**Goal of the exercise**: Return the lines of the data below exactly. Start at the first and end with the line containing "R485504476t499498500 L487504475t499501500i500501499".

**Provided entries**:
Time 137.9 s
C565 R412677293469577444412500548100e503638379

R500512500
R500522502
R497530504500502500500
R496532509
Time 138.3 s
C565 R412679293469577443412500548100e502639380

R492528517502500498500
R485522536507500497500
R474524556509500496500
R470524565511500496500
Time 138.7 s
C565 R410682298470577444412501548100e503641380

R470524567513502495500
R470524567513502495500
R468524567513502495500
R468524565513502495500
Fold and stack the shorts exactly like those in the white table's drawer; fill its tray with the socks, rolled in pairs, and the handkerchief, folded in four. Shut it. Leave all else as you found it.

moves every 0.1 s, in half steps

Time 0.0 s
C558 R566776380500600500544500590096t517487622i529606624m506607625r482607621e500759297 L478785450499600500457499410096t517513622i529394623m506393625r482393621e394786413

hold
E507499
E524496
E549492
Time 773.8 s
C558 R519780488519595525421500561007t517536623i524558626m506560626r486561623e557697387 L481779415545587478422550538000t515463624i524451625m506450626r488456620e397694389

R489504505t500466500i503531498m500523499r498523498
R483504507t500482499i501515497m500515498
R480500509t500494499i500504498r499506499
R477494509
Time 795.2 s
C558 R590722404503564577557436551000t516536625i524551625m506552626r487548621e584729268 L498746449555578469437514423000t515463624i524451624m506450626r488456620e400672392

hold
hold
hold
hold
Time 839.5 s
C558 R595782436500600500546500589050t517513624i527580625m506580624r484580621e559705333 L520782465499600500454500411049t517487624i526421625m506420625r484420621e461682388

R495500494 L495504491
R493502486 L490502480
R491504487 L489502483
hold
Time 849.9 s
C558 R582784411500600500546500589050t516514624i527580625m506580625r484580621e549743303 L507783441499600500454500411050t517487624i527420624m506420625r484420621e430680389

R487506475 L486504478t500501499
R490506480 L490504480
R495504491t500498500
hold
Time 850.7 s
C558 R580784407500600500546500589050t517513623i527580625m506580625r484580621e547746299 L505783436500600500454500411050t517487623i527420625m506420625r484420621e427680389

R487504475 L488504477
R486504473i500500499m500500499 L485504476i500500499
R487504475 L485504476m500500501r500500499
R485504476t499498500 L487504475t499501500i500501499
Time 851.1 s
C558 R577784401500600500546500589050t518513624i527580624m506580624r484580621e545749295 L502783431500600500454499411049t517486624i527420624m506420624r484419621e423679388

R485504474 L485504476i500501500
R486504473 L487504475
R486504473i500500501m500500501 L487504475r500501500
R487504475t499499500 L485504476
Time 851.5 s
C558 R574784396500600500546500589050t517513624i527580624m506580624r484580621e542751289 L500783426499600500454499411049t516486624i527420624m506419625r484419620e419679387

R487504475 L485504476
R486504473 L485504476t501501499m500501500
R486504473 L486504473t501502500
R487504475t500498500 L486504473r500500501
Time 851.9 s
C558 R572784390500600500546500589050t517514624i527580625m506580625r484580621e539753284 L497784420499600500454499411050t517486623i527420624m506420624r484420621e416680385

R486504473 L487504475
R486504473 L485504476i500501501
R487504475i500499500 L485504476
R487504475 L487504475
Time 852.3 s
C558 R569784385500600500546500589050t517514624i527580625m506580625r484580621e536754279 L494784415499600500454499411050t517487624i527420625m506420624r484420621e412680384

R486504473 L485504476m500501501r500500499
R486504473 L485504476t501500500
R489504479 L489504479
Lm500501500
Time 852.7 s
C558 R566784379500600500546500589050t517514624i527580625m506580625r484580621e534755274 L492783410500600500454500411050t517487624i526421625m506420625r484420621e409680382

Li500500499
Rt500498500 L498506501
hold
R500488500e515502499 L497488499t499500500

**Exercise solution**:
Time 137.9 s
C565 R412677293469577444412500548100e503638379

R500512500
R500522502
R497530504500502500500
R496532509
Time 138.3 s
C565 R412679293469577443412500548100e502639380

R492528517502500498500
R485522536507500497500
R474524556509500496500
R470524565511500496500
Time 138.7 s
C565 R410682298470577444412501548100e503641380

R470524567513502495500
R470524567513502495500
R468524567513502495500
R468524565513502495500
Fold and stack the shorts exactly like those in the white table's drawer; fill its tray with the socks, rolled in pairs, and the handkerchief, folded in four. Shut it. Leave all else as you found it.

moves every 0.1 s, in half steps

Time 0.0 s
C558 R566776380500600500544500590096t517487622i529606624m506607625r482607621e500759297 L478785450499600500457499410096t517513622i529394623m506393625r482393621e394786413

hold
E507499
E524496
E549492
Time 773.8 s
C558 R519780488519595525421500561007t517536623i524558626m506560626r486561623e557697387 L481779415545587478422550538000t515463624i524451625m506450626r488456620e397694389

R489504505t500466500i503531498m500523499r498523498
R483504507t500482499i501515497m500515498
R480500509t500494499i500504498r499506499
R477494509
Time 795.2 s
C558 R590722404503564577557436551000t516536625i524551625m506552626r487548621e584729268 L498746449555578469437514423000t515463624i524451624m506450626r488456620e400672392

hold
hold
hold
hold
Time 839.5 s
C558 R595782436500600500546500589050t517513624i527580625m506580624r484580621e559705333 L520782465499600500454500411049t517487624i526421625m506420625r484420621e461682388

R495500494 L495504491
R493502486 L490502480
R491504487 L489502483
hold
Time 849.9 s
C558 R582784411500600500546500589050t516514624i527580625m506580625r484580621e549743303 L507783441499600500454500411050t517487624i527420624m506420625r484420621e430680389

R487506475 L486504478t500501499
R490506480 L490504480
R495504491t500498500
hold
Time 850.7 s
C558 R580784407500600500546500589050t517513623i527580625m506580625r484580621e547746299 L505783436500600500454500411050t517487623i527420625m506420625r484420621e427680389

R487504475 L488504477
R486504473i500500499m500500499 L485504476i500500499
R487504475 L485504476m500500501r500500499
R485504476t499498500 L487504475t499501500i500501499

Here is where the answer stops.